Thanks for sharing! I think the paper is cool (though massively buries the lede). My summary:

  • They create a synthetic dataset for lit and unlit rooms with styleGAN. They exploit the fact that the GAN has disentangled and meaningful directions in its latent space, that can be individually edited. They find a lighting latent automatically, by taking noise that produces rooms, editing each latent in turn and looking for big changes specifically on light pixels
    • StyleGAN does not have a text input, and there's no mention of prompting (as far as I can tell - I'm not familiar with GANs). This is not a DALL-E style model. Its input is just Gaussian noise
    • This is a really cool result, and I am excited about it! The claim that GANs have disentangled latents (and that this is known), which makes this less exciting (man I wish this was true of LLMs). But it's still solid!
    • This is in section 4.1
  • They manually create a dataset of lit and unlit rooms, which isn't that interesting. They use this for benchmarking their method, not for actually training it (I don't find this that exciting)
  • They use the GAN as a source of training data, to train a model specifically for lit -> unlit rooms (I don't find this that exciting)

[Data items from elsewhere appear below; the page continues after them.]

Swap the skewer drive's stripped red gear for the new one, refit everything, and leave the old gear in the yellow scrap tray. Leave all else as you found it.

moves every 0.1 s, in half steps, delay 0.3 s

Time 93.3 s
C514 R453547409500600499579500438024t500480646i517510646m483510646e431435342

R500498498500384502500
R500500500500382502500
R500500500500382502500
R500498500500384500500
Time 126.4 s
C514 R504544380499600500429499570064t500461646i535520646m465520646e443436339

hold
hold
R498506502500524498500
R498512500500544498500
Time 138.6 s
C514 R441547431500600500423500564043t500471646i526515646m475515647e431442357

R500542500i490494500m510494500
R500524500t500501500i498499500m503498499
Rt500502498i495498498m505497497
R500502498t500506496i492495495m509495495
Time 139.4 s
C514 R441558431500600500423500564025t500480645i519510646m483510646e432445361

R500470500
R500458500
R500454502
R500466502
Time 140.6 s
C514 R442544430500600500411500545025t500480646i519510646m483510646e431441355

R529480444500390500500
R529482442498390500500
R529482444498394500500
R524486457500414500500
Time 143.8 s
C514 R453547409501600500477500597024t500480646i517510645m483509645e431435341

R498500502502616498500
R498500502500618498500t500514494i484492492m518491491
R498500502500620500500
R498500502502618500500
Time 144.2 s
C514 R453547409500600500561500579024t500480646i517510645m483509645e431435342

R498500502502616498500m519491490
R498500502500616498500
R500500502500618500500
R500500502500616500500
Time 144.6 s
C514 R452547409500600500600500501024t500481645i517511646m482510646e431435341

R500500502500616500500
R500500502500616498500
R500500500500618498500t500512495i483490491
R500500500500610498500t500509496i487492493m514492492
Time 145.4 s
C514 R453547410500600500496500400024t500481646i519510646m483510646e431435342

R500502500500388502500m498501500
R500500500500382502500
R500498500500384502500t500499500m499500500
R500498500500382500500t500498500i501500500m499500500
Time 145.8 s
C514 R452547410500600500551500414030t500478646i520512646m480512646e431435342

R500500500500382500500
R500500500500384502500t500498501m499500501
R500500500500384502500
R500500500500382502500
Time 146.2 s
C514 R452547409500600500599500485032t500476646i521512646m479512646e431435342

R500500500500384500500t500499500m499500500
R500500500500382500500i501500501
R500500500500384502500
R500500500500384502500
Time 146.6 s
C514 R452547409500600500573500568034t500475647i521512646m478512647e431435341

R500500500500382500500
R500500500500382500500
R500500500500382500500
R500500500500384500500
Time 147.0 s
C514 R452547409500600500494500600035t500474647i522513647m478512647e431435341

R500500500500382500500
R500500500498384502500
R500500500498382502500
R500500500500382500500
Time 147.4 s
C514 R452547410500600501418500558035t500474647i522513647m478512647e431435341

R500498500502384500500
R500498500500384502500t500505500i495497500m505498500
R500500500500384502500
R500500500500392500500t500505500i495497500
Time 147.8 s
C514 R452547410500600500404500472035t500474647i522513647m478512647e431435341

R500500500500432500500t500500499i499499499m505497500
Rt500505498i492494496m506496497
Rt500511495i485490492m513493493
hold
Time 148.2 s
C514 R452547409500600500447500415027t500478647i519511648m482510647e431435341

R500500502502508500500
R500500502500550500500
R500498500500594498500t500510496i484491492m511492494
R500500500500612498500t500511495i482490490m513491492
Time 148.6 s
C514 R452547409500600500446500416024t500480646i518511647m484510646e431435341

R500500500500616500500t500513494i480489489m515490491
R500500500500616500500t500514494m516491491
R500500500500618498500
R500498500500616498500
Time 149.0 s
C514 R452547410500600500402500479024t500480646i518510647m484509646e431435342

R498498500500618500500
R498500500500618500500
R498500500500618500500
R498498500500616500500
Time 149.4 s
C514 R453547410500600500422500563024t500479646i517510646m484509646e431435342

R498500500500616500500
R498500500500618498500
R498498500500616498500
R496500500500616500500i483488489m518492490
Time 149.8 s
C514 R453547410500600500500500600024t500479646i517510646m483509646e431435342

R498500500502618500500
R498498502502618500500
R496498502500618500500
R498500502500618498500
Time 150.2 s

Yeah, sorry, I should have made clear that the story that I tell in the post is not contained in the linked paper. Rather, it's a story that David Bau sometimes tells during talks, and which I wish were wider-known. As you note, the paper is about the problem of taking specific images and relighting them (not of generating any image at all of an indoor scene with unlit lamps), and the paper doesn't say anything about prompt-conditioned models. As I understand things, in the course of working on the linked project, Bau's group noticed that they couldn't get scenes with unlit lamps out of the popular prompt-conditioned generative image models.

Ah, thanks for the clarification! That makes way more sense. I was confused because you mentioned this in a recent conversation, I excitedly read the paper, and then couldn't see what the fuss was about (your post prompted me to re-read and notice section 4.1, the good section!).

Another thought: The main thing I find exciting about model editing is when it is surgical - it's easy to use gradient descent to find ways to intervene on a model, while breaking performance everywhere else. But if you can really localise where a concept is represented in the model and apply it there, that feels really exciting to me! Thus I find this work notably more exciting (because it edits a single latent variable) than ROME/MEMIT (which apply gradient descent)

Did they try running unCLIP on an image of a room with an unlit lamp, assuming the model had a CLIP encoder?

That might have gotten a prompt that worked.